Causes of Bullying

There is never only just one reason why acts of intimidation or bullying occur. Bullying has to do with complex processes where the background and reasons can be found on multiple levels.

In order to prevent bullying, it’s important to understand the background and reasons why harassment and other acts of intimidation occur. Every case of bullying is unique and needs to be analyzed from different perspectives. In order to understand a situation of bullying, it’s important to have different perspectives: the individual’s, group’s, organization’s and society’s. In our experience, many schools get stuck in the individual’s perspective and solely look for causes and triggers found in the victim or the person victimizing. Our view is that we need to lift our gaze and also look at other things, such as the sense of safety in the group, the organization’s leadership or norms in society in order to get the full picture.

A Norm-Critical Approach

In order to understand the causes of harassment and other acts of intimidation, it’s important to have a norm-critical approach. In The Friends Report, many children share that the harassment they experience is linked to several different things, such as their hobbies, their taste in music, their style of clothing, or what sport they’re interested in. Often, the behavior stems from invisible and unwritten rules: norms that dictate which hobbies and interests girls and boys are expected to have, what clothes they’re expected to wear or what music they’re expected to listen to.

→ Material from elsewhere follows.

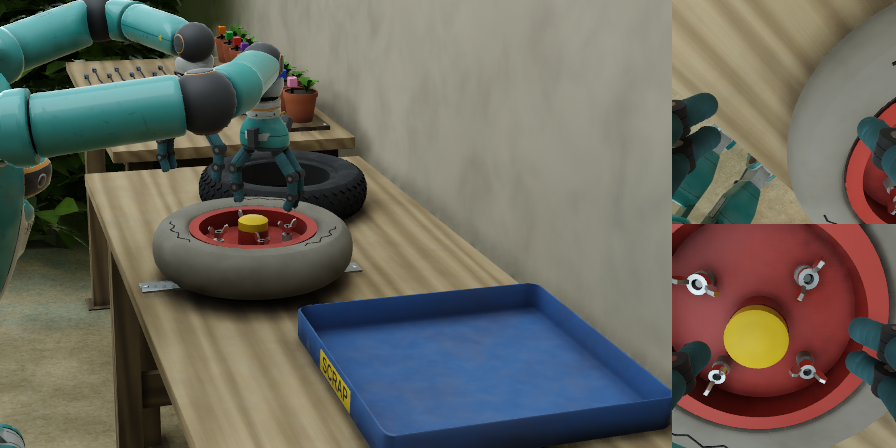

Those who depart from the norm in some way risk being victimized.

Schools & Norms

These invisible rules that limit children and young people’s behavior and expression exist on multiple levels. For example, a school or class may have a norm that expects people to have a certain style of clothes or listen to a certain type of music, and this can differ significantly from the norm in another school. As a school, it is therefore extremely important to analyze what norms exist in your particular school. Then you will be able to reflect and critically examine these norms. In this way, you can work to broaden or remove the norms that limit people and cause injustice, instead working to establish norms that create an inclusive environment where everyone is free to be themselves.